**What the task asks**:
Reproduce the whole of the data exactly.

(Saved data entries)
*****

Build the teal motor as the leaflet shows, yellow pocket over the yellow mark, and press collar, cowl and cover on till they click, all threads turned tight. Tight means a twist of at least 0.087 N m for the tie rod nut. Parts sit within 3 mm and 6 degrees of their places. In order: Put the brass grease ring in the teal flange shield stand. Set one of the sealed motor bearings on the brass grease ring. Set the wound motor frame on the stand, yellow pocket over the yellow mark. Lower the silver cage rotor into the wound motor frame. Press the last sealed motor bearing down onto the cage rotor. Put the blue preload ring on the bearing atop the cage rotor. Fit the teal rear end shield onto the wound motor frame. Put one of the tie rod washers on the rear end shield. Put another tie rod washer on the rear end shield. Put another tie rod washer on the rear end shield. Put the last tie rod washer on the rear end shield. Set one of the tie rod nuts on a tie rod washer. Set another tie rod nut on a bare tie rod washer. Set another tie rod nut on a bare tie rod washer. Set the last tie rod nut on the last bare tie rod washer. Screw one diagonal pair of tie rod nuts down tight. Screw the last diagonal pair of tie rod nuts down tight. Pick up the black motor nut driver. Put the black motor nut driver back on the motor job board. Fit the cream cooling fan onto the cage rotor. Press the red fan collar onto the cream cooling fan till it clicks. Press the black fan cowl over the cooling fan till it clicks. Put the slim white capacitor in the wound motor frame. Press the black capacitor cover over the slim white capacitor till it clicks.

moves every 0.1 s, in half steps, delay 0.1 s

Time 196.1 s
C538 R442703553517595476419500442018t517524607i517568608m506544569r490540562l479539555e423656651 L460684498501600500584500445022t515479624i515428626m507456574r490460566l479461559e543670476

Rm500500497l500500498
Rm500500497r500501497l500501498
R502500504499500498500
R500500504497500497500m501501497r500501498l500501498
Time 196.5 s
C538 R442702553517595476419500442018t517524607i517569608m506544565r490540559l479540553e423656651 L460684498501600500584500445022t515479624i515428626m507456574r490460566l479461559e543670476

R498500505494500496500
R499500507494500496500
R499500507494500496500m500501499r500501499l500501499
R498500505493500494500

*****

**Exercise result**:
Build the teal motor as the leaflet shows, yellow pocket over the yellow mark, and press collar, cowl and cover on till they click, all threads turned tight. Tight means a twist of at least 0.087 N m for the tie rod nut. Parts sit within 3 mm and 6 degrees of their places. In order: Put the brass grease ring in the teal flange shield stand. Set one of the sealed motor bearings on the brass grease ring. Set the wound motor frame on the stand, yellow pocket over the yellow mark. Lower the silver cage rotor into the wound motor frame. Press the last sealed motor bearing down onto the cage rotor. Put the blue preload ring on the bearing atop the cage rotor. Fit the teal rear end shield onto the wound motor frame. Put one of the tie rod washers on the rear end shield. Put another tie rod washer on the rear end shield. Put another tie rod washer on the rear end shield. Put the last tie rod washer on the rear end shield. Set one of the tie rod nuts on a tie rod washer. Set another tie rod nut on a bare tie rod washer. Set another tie rod nut on a bare tie rod washer. Set the last tie rod nut on the last bare tie rod washer. Screw one diagonal pair of tie rod nuts down tight. Screw the last diagonal pair of tie rod nuts down tight. Pick up the black motor nut driver. Put the black motor nut driver back on the motor job board. Fit the cream cooling fan onto the cage rotor. Press the red fan collar onto the cream cooling fan till it clicks. Press the black fan cowl over the cooling fan till it clicks. Put the slim white capacitor in the wound motor frame. Press the black capacitor cover over the slim white capacitor till it clicks.

moves every 0.1 s, in half steps, delay 0.1 s

Time 196.1 s
C538 R442703553517595476419500442018t517524607i517568608m506544569r490540562l479539555e423656651 L460684498501600500584500445022t515479624i515428626m507456574r490460566l479461559e543670476

Rm500500497l500500498
Rm500500497r500501497l500501498
R502500504499500498500
R500500504497500497500m501501497r500501498l500501498
Time 196.5 s
C538 R442702553517595476419500442018t517524607i517569608m506544565r490540559l479540553e423656651 L460684498501600500584500445022t515479624i515428626m507456574r490460566l479461559e543670476

R498500505494500496500
R499500507494500496500
R499500507494500496500m500501499r500501499l500501499
R498500505493500494500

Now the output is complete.